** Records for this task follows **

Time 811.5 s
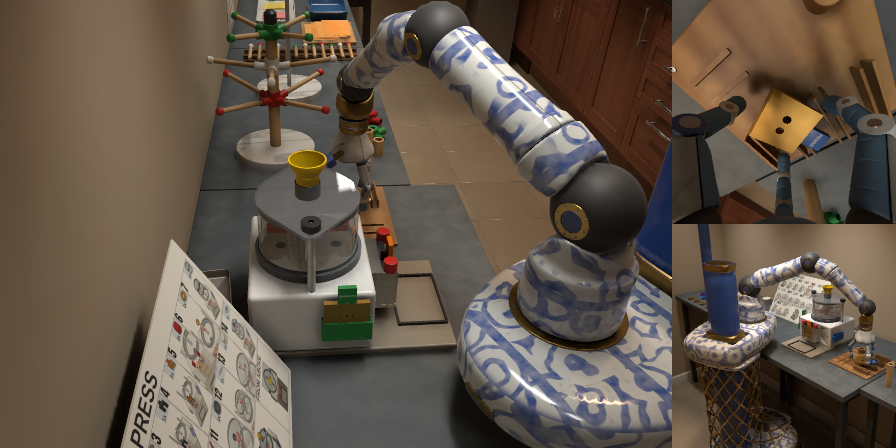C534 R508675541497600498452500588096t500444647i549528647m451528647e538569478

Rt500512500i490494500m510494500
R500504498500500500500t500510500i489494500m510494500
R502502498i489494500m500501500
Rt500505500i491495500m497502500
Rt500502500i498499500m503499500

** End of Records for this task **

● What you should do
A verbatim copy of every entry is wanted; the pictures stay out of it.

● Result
Time 811.5 s
C534 R508675541497600498452500588096t500444647i549528647m451528647e538569478

Rt500512500i490494500m510494500
R500504498500500500500t500510500i489494500m510494500
R502502498i489494500m500501500
Rt500505500i491495500m497502500
Rt500502500i498499500m503499500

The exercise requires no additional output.